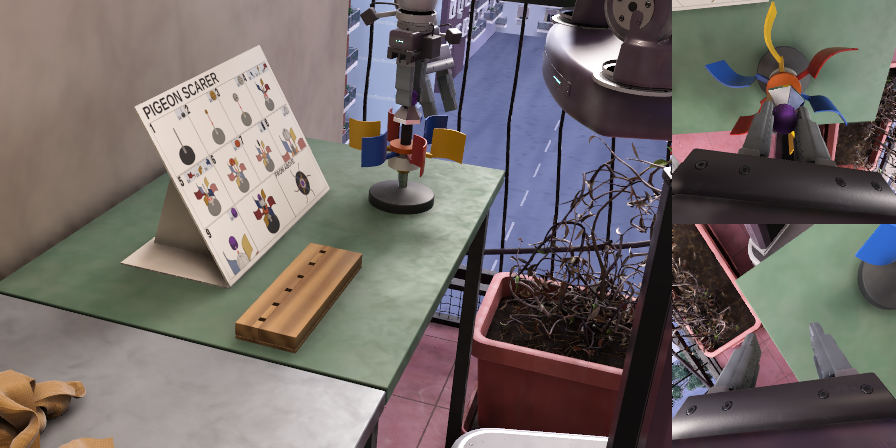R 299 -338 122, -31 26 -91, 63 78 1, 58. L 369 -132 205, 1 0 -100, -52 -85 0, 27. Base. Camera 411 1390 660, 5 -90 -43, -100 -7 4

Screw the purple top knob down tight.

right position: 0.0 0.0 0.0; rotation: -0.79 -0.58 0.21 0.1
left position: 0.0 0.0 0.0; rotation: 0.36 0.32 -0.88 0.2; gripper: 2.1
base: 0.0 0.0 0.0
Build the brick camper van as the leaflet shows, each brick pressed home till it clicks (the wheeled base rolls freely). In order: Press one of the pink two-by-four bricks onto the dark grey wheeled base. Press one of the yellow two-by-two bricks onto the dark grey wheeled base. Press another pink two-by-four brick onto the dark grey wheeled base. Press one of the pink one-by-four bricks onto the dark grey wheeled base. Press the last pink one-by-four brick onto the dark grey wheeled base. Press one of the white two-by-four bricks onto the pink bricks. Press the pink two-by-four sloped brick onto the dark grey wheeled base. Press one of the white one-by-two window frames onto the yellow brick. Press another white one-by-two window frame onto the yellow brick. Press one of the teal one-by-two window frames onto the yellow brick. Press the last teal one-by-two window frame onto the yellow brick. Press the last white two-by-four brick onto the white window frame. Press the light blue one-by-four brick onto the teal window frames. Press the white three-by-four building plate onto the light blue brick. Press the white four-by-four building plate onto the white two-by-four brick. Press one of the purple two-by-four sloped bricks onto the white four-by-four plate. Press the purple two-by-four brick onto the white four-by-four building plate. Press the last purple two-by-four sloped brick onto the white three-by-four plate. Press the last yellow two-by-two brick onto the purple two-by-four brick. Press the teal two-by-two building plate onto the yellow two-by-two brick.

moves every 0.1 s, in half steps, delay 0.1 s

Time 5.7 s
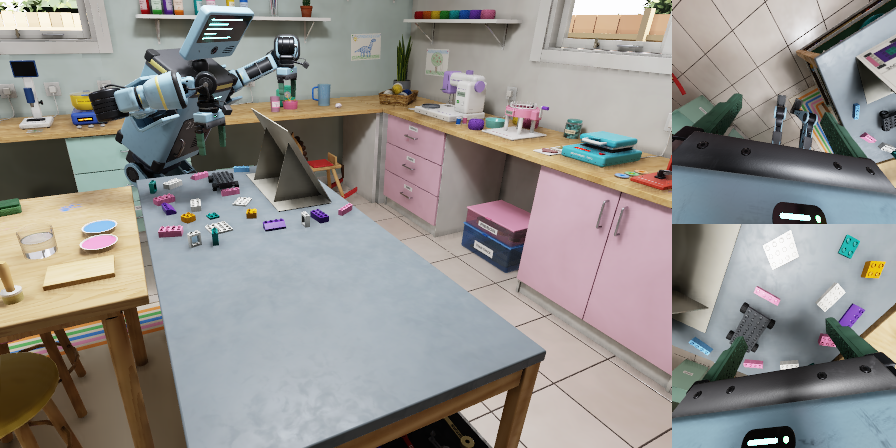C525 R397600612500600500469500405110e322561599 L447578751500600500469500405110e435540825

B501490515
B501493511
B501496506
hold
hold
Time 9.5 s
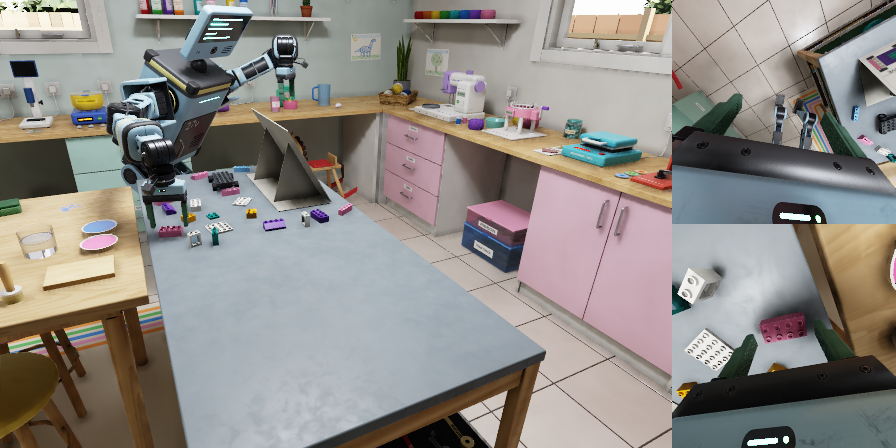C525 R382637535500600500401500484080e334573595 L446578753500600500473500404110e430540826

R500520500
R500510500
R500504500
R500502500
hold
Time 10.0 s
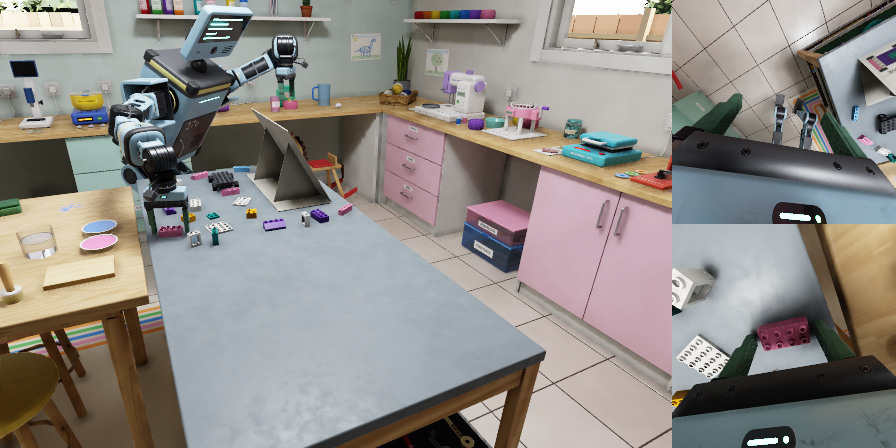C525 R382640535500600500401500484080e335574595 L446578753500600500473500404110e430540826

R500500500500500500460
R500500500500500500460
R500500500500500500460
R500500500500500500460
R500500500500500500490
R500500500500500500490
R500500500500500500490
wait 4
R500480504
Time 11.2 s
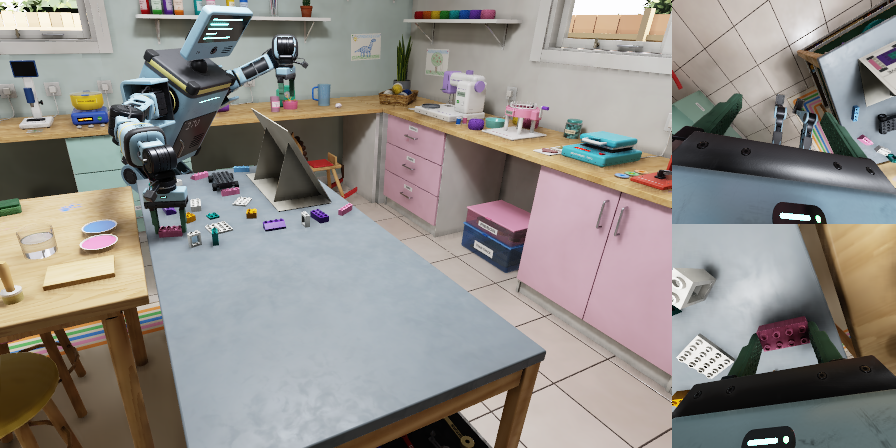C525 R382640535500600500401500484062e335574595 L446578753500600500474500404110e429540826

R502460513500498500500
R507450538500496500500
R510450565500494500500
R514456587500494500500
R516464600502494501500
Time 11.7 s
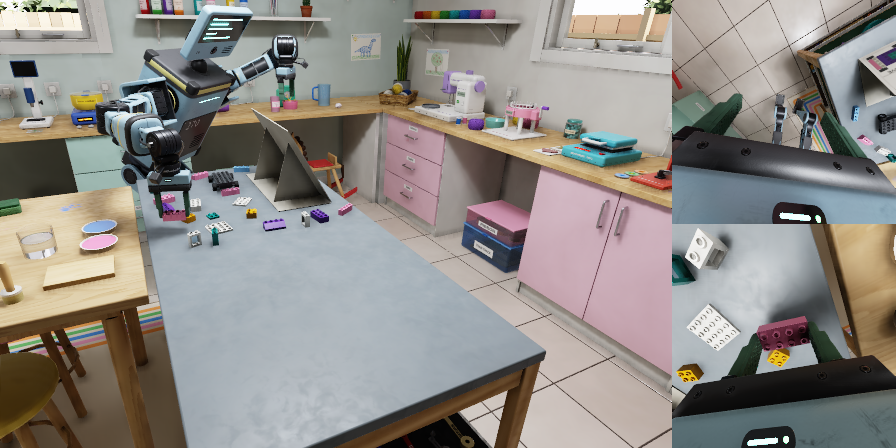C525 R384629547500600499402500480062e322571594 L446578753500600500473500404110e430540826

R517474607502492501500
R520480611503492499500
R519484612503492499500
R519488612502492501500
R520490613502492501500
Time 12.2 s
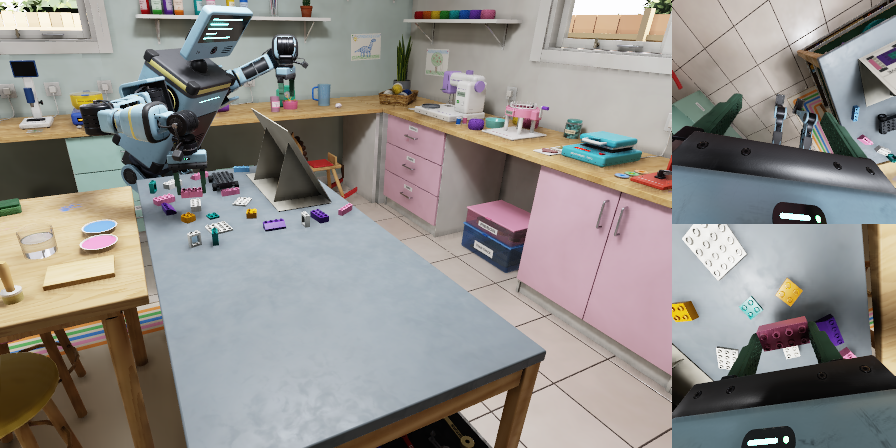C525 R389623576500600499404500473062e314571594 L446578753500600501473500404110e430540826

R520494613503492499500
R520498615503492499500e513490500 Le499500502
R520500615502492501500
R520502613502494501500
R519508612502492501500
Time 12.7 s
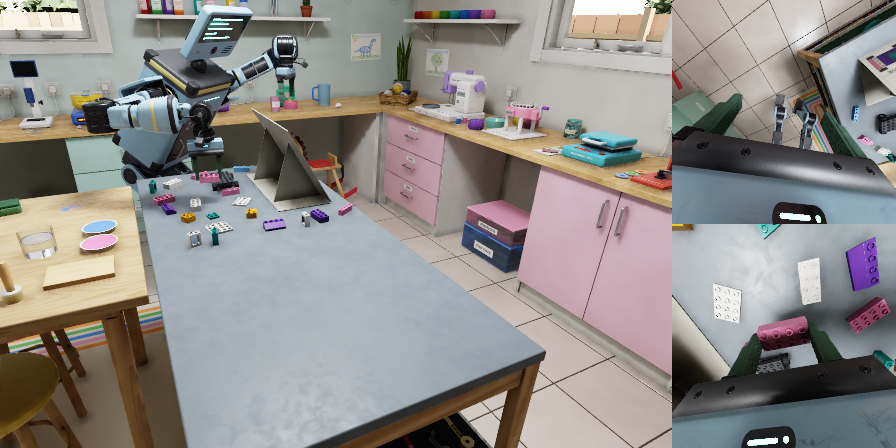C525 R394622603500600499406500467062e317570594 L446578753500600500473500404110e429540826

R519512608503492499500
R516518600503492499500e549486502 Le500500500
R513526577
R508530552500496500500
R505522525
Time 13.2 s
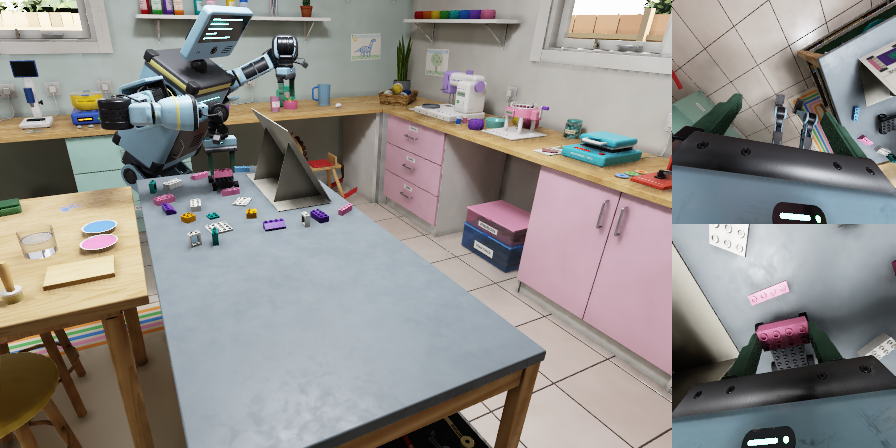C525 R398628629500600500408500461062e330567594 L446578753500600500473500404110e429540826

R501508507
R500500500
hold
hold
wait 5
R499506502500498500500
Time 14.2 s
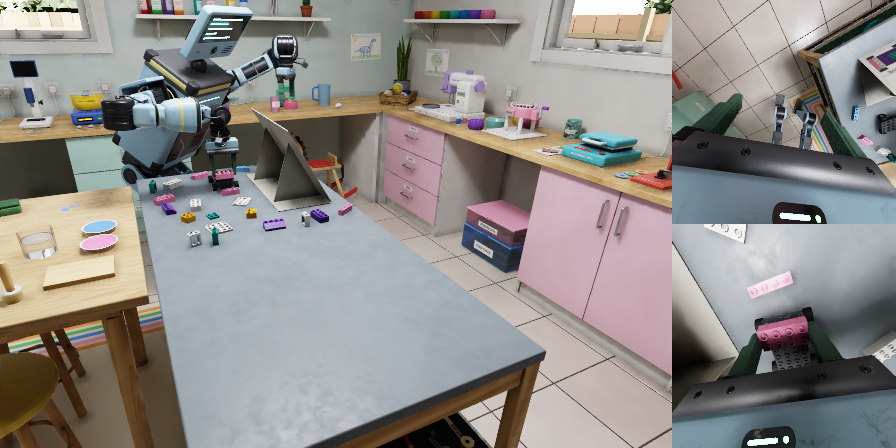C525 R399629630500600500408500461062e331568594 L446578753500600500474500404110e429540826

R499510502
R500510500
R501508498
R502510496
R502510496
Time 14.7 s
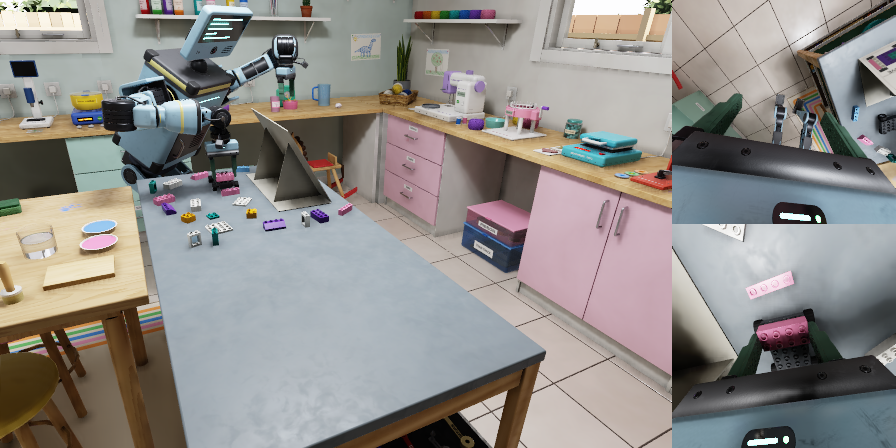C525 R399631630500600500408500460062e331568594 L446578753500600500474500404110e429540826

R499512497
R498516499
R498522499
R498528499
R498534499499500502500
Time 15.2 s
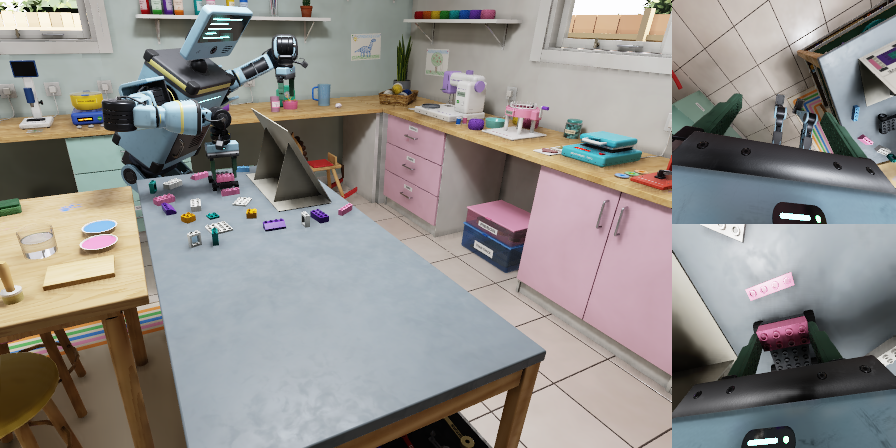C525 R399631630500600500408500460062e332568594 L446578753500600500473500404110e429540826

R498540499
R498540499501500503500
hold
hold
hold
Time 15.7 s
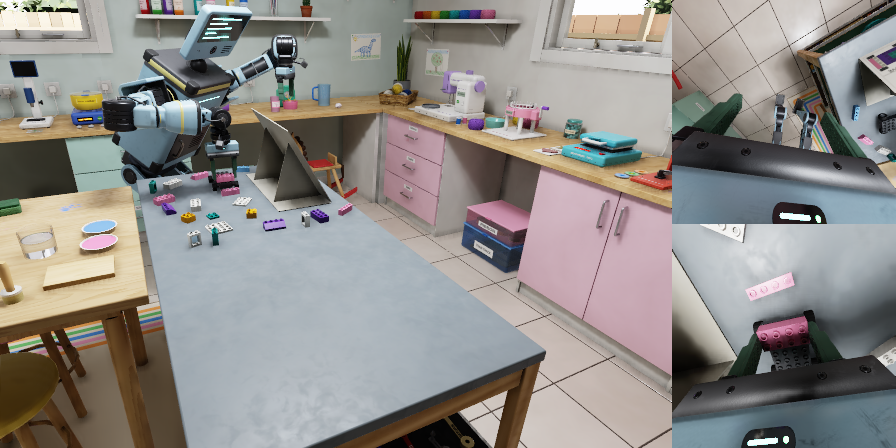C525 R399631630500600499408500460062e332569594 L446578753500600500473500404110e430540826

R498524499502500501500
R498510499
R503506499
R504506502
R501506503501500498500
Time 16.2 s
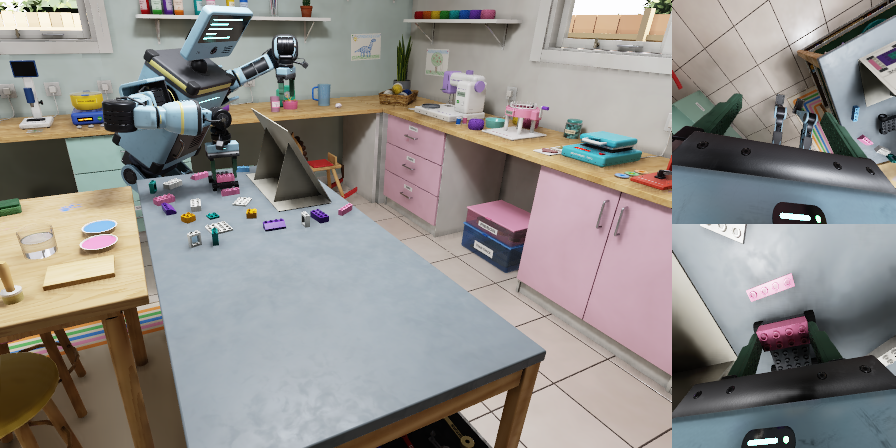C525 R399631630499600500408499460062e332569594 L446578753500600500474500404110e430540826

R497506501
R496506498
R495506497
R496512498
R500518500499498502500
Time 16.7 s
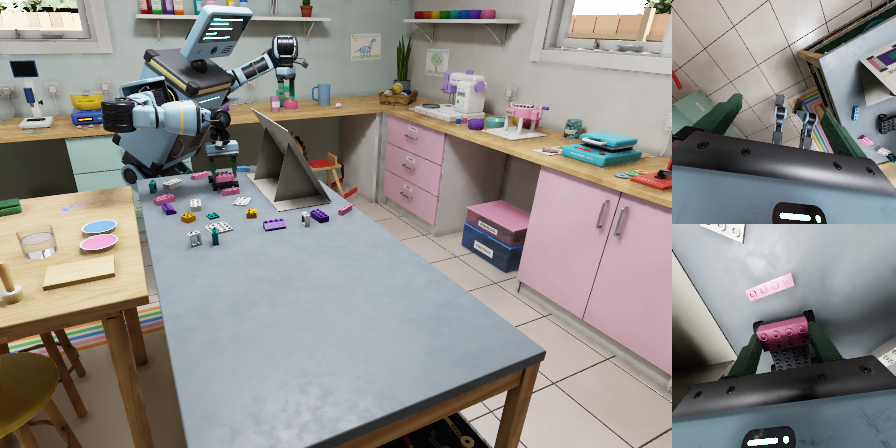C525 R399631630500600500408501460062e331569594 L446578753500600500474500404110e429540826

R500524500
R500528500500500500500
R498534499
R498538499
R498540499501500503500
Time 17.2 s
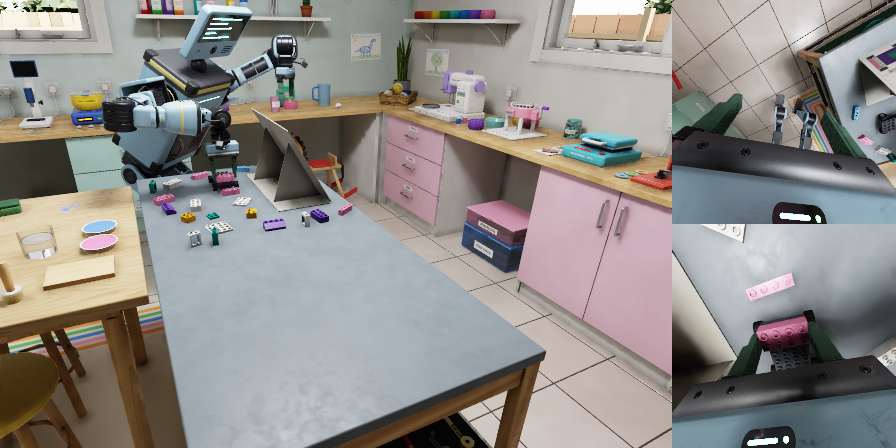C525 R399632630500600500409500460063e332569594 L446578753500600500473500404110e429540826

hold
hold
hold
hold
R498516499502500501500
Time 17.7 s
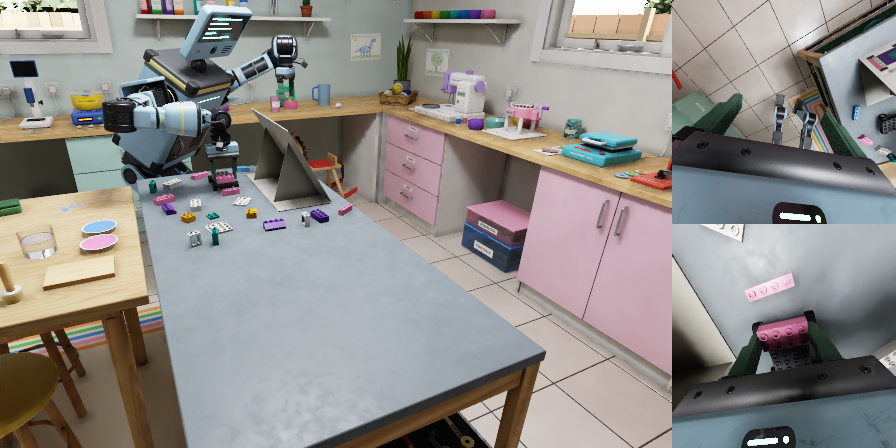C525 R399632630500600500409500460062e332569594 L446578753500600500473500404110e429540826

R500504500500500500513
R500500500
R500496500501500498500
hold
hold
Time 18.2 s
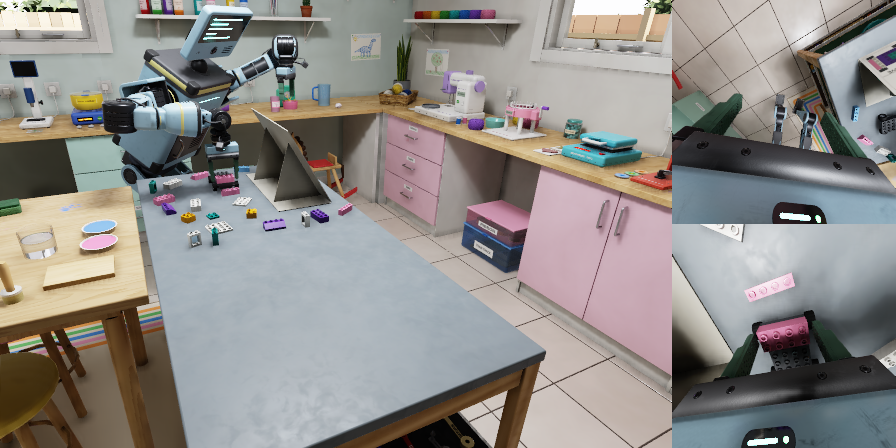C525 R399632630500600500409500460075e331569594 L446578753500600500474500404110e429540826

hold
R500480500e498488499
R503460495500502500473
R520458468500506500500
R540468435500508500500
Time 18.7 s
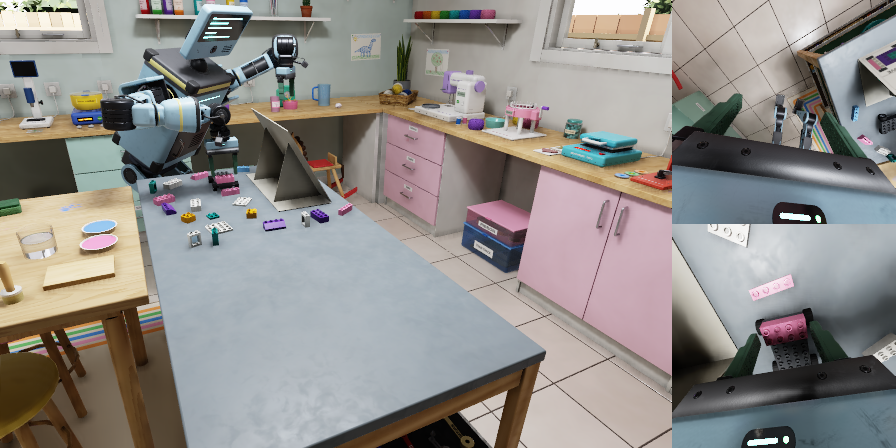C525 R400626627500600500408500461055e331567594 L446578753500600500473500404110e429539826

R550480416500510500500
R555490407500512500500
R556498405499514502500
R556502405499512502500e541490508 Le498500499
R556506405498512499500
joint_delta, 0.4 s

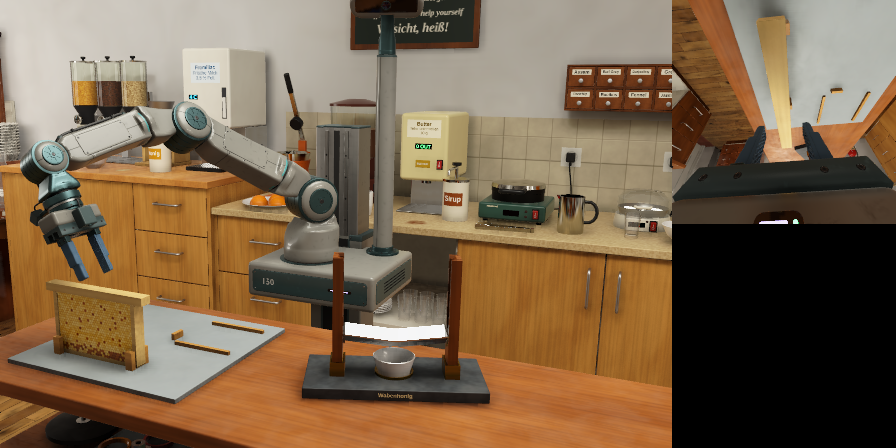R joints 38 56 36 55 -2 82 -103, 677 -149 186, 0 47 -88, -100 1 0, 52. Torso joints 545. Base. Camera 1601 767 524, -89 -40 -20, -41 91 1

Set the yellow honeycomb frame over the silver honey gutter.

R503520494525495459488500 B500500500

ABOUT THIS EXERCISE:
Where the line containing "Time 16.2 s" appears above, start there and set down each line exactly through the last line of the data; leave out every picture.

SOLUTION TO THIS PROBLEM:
Time 16.2 s
C525 R399631630499600500408499460062e332569594 L446578753500600500474500404110e430540826

R497506501
R496506498
R495506497
R496512498
R500518500499498502500
Time 16.7 s
C525 R399631630500600500408501460062e331569594 L446578753500600500474500404110e429540826

R500524500
R500528500500500500500
R498534499
R498538499
R498540499501500503500
Time 17.2 s
C525 R399632630500600500409500460063e332569594 L446578753500600500473500404110e429540826

hold
hold
hold
hold
R498516499502500501500
Time 17.7 s
C525 R399632630500600500409500460062e332569594 L446578753500600500473500404110e429540826

R500504500500500500513
R500500500
R500496500501500498500
hold
hold
Time 18.2 s
C525 R399632630500600500409500460075e331569594 L446578753500600500474500404110e429540826

hold
R500480500e498488499
R503460495500502500473
R520458468500506500500
R540468435500508500500
Time 18.7 s
C525 R400626627500600500408500461055e331567594 L446578753500600500473500404110e429539826

R550480416500510500500
R555490407500512500500
R556498405499514502500
R556502405499512502500e541490508 Le498500499
R556506405498512499500
joint_delta, 0.4 s

R joints 38 56 36 55 -2 82 -103, 677 -149 186, 0 47 -88, -100 1 0, 52. Torso joints 545. Base. Camera 1601 767 524, -89 -40 -20, -41 91 1

Set the yellow honeycomb frame over the silver honey gutter.

R503520494525495459488500 B500500500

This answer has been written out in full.